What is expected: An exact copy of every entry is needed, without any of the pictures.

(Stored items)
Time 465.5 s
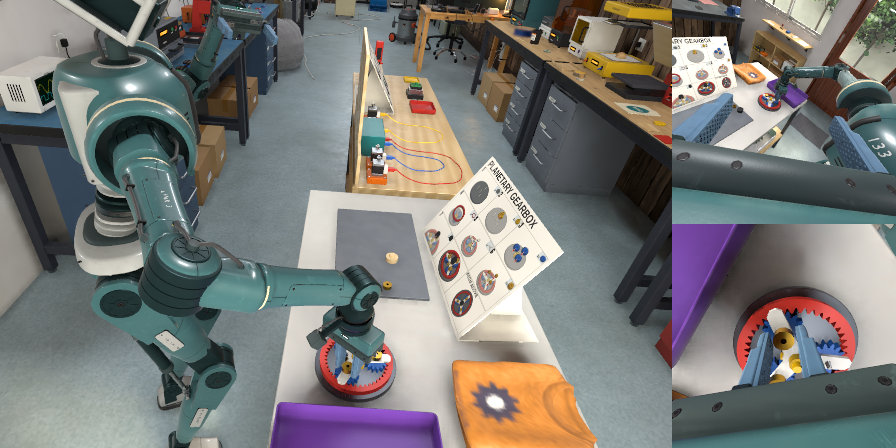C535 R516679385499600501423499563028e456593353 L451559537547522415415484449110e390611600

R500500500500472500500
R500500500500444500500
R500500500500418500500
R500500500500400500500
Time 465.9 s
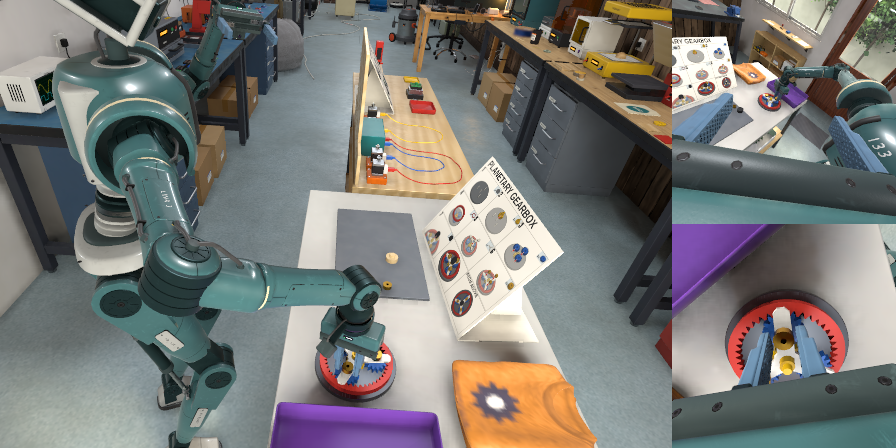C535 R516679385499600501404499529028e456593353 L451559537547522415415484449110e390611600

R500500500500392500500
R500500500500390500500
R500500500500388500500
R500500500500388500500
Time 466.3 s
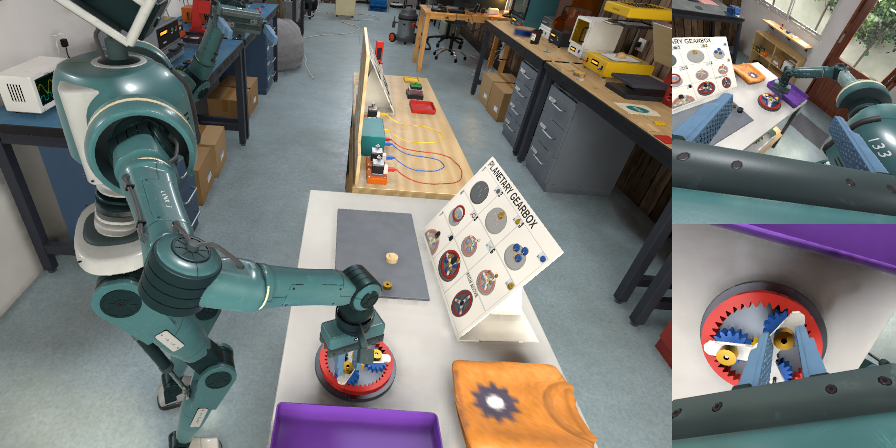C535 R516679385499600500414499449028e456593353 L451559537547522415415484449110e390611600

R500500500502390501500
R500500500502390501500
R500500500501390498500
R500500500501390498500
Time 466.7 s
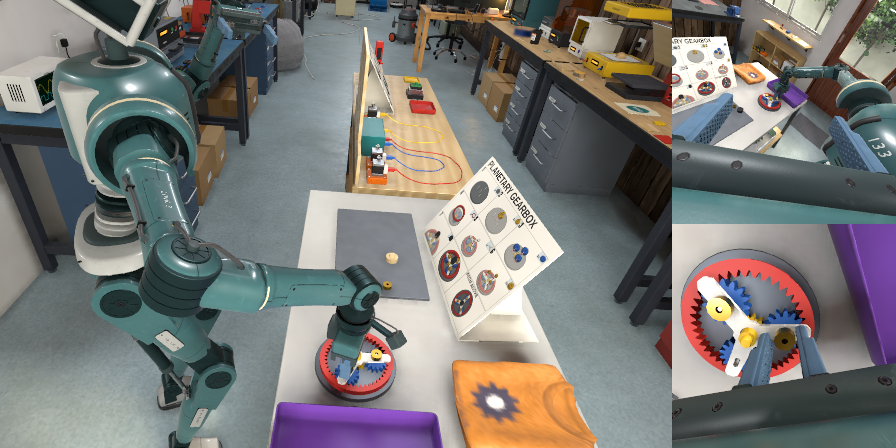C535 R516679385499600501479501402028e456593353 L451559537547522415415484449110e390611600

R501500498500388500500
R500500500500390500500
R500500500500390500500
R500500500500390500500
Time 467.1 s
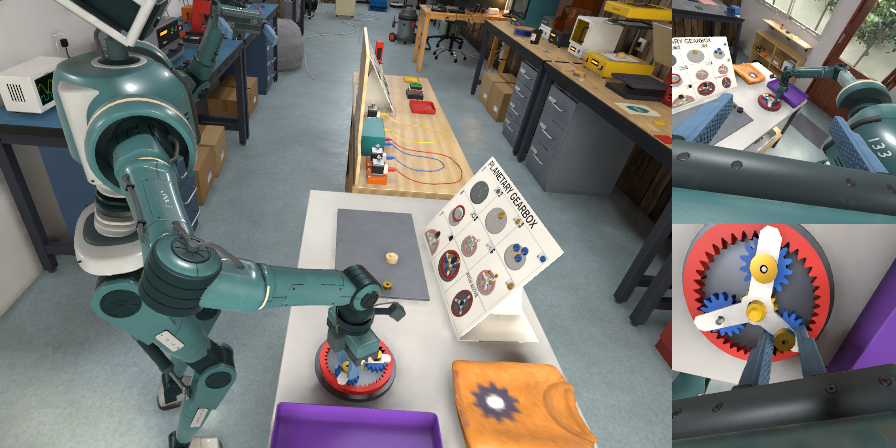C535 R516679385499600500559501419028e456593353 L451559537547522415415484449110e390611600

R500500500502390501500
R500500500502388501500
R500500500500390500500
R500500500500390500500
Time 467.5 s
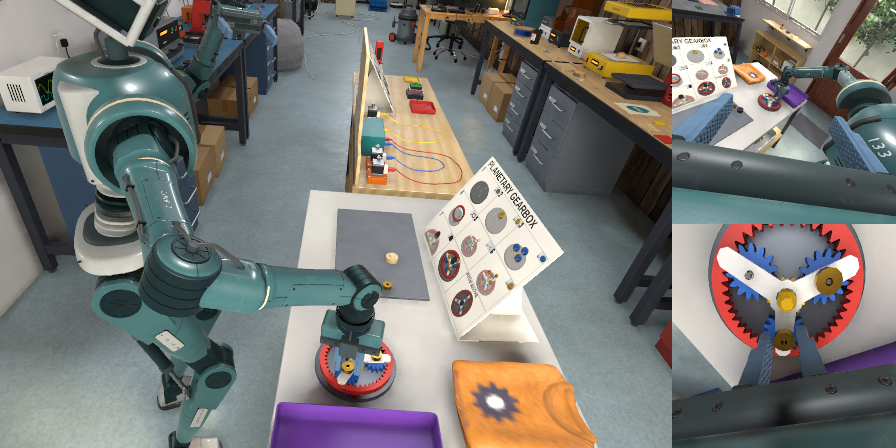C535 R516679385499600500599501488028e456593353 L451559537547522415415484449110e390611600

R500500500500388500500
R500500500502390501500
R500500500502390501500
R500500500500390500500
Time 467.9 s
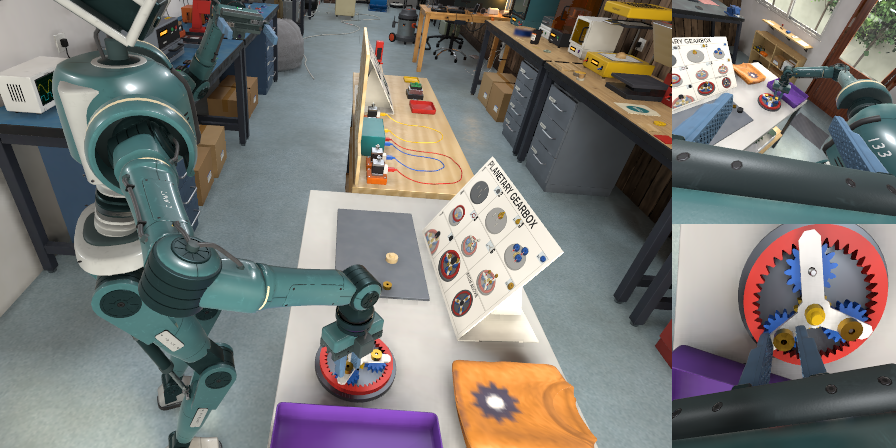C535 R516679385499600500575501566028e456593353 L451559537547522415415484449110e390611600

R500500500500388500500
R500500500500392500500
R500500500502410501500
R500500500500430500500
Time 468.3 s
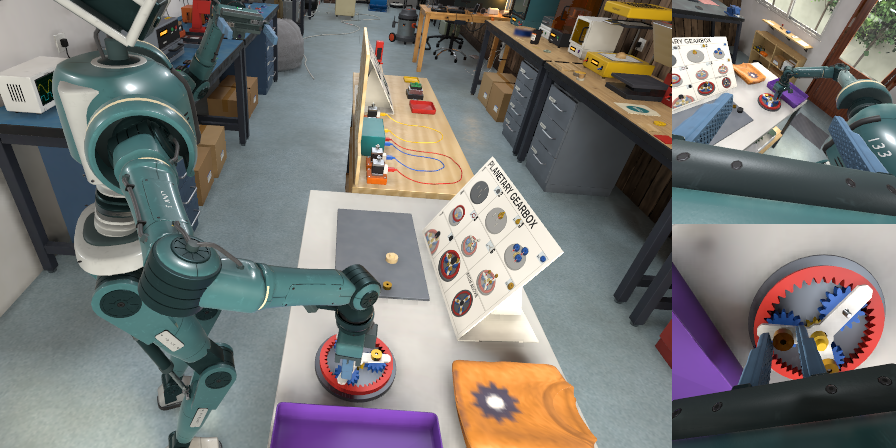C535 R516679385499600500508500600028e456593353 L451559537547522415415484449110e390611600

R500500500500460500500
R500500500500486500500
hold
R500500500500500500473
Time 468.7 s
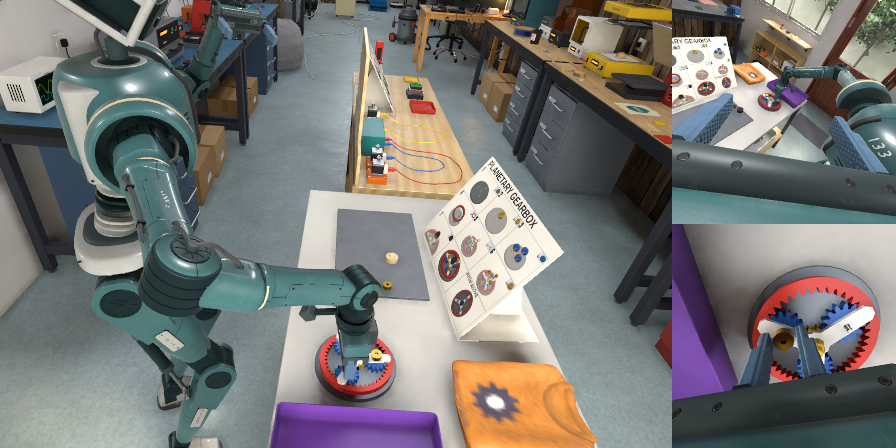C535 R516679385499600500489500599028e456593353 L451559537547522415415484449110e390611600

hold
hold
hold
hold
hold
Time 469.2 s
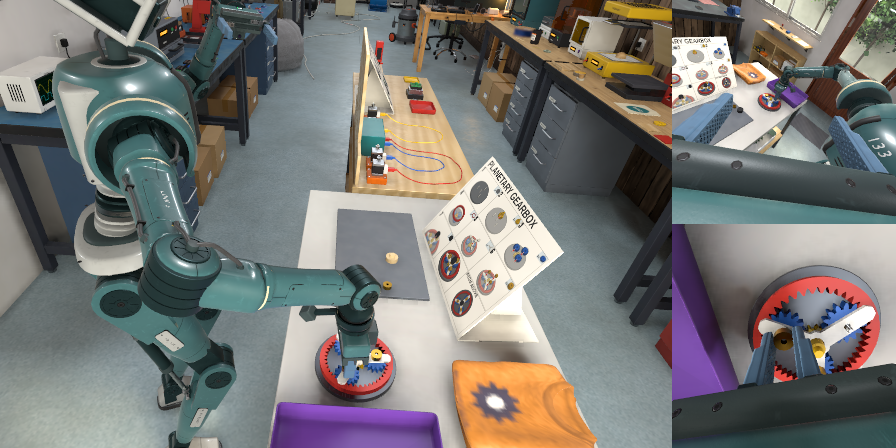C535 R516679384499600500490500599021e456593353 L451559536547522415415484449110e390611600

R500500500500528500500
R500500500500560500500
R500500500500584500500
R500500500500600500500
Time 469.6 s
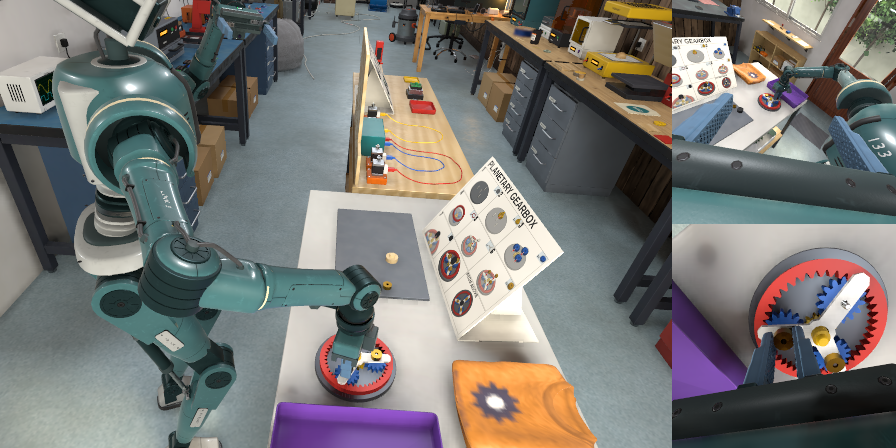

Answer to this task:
Time 465.5 s
C535 R516679385499600501423499563028e456593353 L451559537547522415415484449110e390611600

R500500500500472500500
R500500500500444500500
R500500500500418500500
R500500500500400500500
Time 465.9 s
C535 R516679385499600501404499529028e456593353 L451559537547522415415484449110e390611600

R500500500500392500500
R500500500500390500500
R500500500500388500500
R500500500500388500500
Time 466.3 s
C535 R516679385499600500414499449028e456593353 L451559537547522415415484449110e390611600

R500500500502390501500
R500500500502390501500
R500500500501390498500
R500500500501390498500
Time 466.7 s
C535 R516679385499600501479501402028e456593353 L451559537547522415415484449110e390611600

R501500498500388500500
R500500500500390500500
R500500500500390500500
R500500500500390500500
Time 467.1 s
C535 R516679385499600500559501419028e456593353 L451559537547522415415484449110e390611600

R500500500502390501500
R500500500502388501500
R500500500500390500500
R500500500500390500500
Time 467.5 s
C535 R516679385499600500599501488028e456593353 L451559537547522415415484449110e390611600

R500500500500388500500
R500500500502390501500
R500500500502390501500
R500500500500390500500
Time 467.9 s
C535 R516679385499600500575501566028e456593353 L451559537547522415415484449110e390611600

R500500500500388500500
R500500500500392500500
R500500500502410501500
R500500500500430500500
Time 468.3 s
C535 R516679385499600500508500600028e456593353 L451559537547522415415484449110e390611600

R500500500500460500500
R500500500500486500500
hold
R500500500500500500473
Time 468.7 s
C535 R516679385499600500489500599028e456593353 L451559537547522415415484449110e390611600

hold
hold
hold
hold
hold
Time 469.2 s
C535 R516679384499600500490500599021e456593353 L451559536547522415415484449110e390611600

R500500500500528500500
R500500500500560500500
R500500500500584500500
R500500500500600500500
Time 469.6 s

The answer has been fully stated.